Suponiendo que estamos viviendo en Colombia un
interesante momento de inflexión, podemos creer que les ha llegado el momento
de la justicia epistémica a las ciencias humanas y sociales. Y eso tendría que
plasmarse en un rediseño del poder universitario, en otra forma de
interlocución que no sea la de rendirles cuentas a los médicos y a los
ingenieros. Tendría que plasmarse, por ejemplo, en una financiación que
garantice un sistema gratuito de posgrados y un sistema de investigación en
nuestras disciplinas autónomo en recursos y autónomo en criterios. Aún más, el
Ministerio de Ciencia y Tecnología tendría que abrirle sección aparte a la
promoción y difusión de la investigación en nuestras ciencias menesterosas.
Una de las transformaciones más inmediatas debería producirse
en las políticas de fomento de la investigación y de las publicaciones científicas.
Un paso en la justicia epistémica es que les permitan a las ciencias
humanas caminar solas, responsablemente, para que discutan y formulen sus
propios criterios de definición de objetos de estudios, de métodos de
investigación, de formación en posgrados, de publicación de resultados y de
estímulo y premiación a trayectorias. Y esa transformación debería suceder
tanto en el circuito institucional nacional como en las estructuras internas de
nuestras universidades.
Es muy ingenuo
o muy cómodo pensar que la solución al funcionamiento de las universidades públicas
y a sus prioridades en investigación provenga exclusivamente del cambio de
perspectiva en el Ministerio de Educación o en el Ministerio de Ciencia, Tecnología
e Innovación. Una modificación en la ley de financiación de las universidades
públicas es un paso promisorio, pero no es suficiente. Por supuesto, ojalá que
el nuevo gobierno garantice mejores condiciones de existencia; pero, al compás
de esos cambios en las condiciones básicas de funcionamiento de nuestras
universidades, debe haber unas mutaciones internas. Y una de esas mutaciones
deseables tiene que ver con lo que ha venido siendo la comunidad de oficiantes
de las ciencias humanas y sociales. Creo que hemos confundido la naturalización
de nuestra postración con el empobrecimiento de nuestro espíritu crítico. Mucho
de lo que ha sucedido o ha dejado de suceder en nuestras disciplinas proviene del
régimen hostil de lo que fue Colciencias, de nuestras vicerrectorías académica
y de investigaciones. Pero también nosotros, las y los “profes” de las Humanidades, hemos sido co-autores de nuestras desgracias.
Me permito referirme ahora, en exclusiva, a las
ciencias humanas y sociales de la Universidad del Valle. Tal vez con la
excepción que puedan ofrecer nuestros colegas de sociología y economía, quizás
más atentos a los vericuetos de la institucionalidad universitaria y más
emprendedores en proyectos de investigación, el retazo incoherente e inconsistente
de la Facultad de Humanidades anda con el espíritu crítico embolatado desde hace
algunos años.

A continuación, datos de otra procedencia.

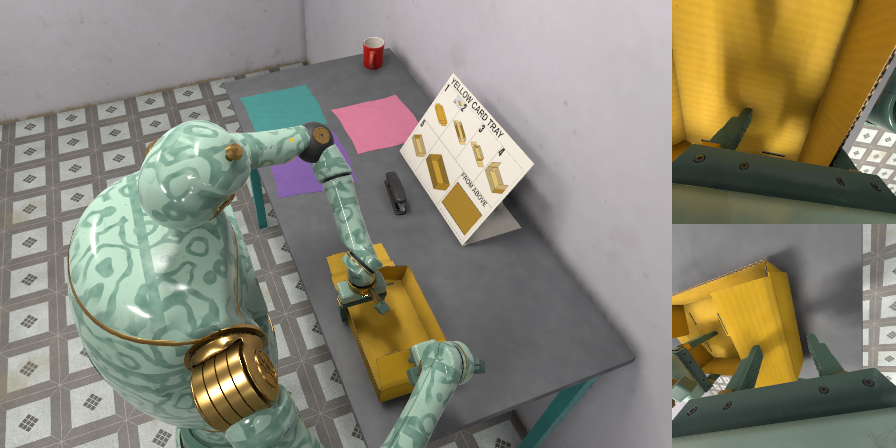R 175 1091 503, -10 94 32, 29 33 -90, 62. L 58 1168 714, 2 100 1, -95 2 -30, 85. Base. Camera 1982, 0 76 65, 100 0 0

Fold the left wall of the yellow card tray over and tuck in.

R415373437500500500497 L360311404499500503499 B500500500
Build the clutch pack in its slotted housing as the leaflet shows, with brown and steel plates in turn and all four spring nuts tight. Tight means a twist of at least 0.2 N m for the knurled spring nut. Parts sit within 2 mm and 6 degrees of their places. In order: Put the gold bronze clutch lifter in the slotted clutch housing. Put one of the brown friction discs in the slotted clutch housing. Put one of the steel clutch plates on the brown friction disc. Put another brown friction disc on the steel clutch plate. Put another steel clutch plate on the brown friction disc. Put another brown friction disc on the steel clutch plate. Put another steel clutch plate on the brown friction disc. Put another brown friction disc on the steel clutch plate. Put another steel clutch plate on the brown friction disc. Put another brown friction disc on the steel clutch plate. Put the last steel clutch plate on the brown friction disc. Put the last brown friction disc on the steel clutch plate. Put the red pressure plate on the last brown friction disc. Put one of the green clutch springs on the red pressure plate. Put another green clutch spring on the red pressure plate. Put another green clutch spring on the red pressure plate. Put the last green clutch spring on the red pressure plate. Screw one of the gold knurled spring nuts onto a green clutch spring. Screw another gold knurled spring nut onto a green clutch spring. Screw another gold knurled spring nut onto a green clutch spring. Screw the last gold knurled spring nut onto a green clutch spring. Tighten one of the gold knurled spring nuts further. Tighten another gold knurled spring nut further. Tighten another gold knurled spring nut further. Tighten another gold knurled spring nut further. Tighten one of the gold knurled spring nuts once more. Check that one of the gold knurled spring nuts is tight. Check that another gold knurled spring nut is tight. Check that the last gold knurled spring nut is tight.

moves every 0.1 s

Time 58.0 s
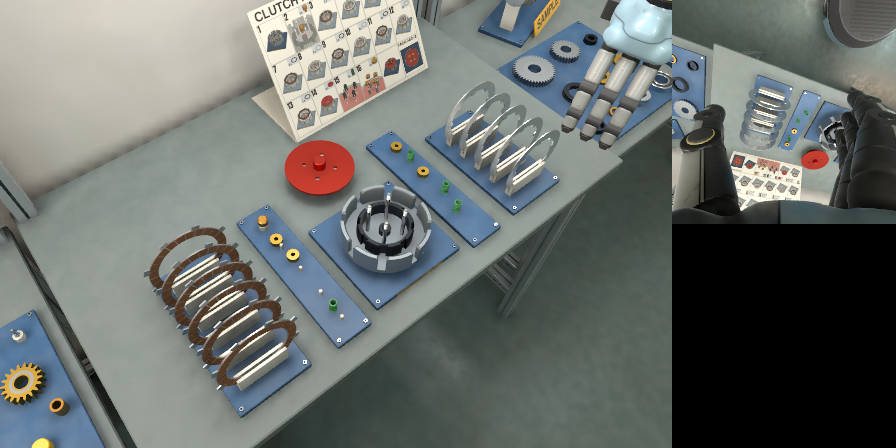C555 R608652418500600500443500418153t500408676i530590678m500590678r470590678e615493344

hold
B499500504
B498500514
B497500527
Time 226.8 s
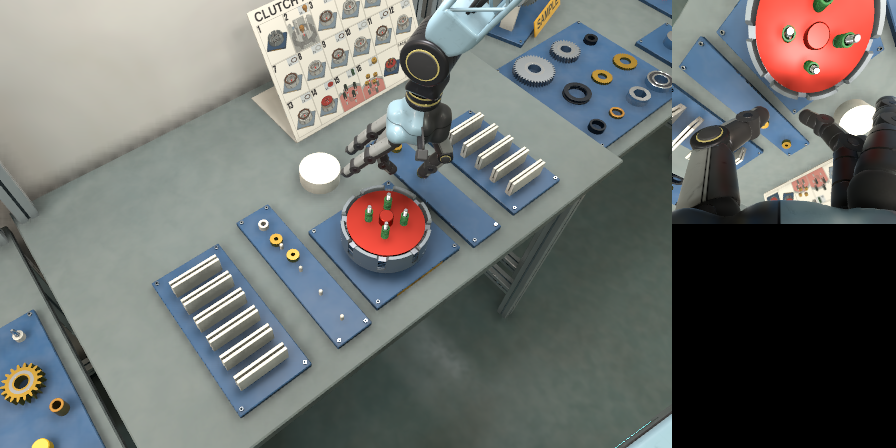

No veo otra razón que explique nuestro ostracismo, el deterioro
de nuestros programas de maestría y doctorado. No veo otra razón que explique
las múltiples reelecciones de nuestro decano, como si no tuviésemos otra
perspectiva que la resignación. Parte de esa exaltada “justicia epistémica”
pasa por la propia redefinición de nuestras expectativas y de nuestras
perspectivas. El trato justo que reclamamos ahora para ciertos sujetos y
objetos de estudio, para ciertos saberes, pasa por un auto-examen que nos lleve
a compromisos de cambio y a ser agentes muy activos de la redefinición de las
ciencias humanas en la nomenclatura universitaria. El ejercicio de justicia
epistémica tiene que comenzar en la misma Facultad de Humanidades y no como
un acto externo de conmiseración con nuestro destino.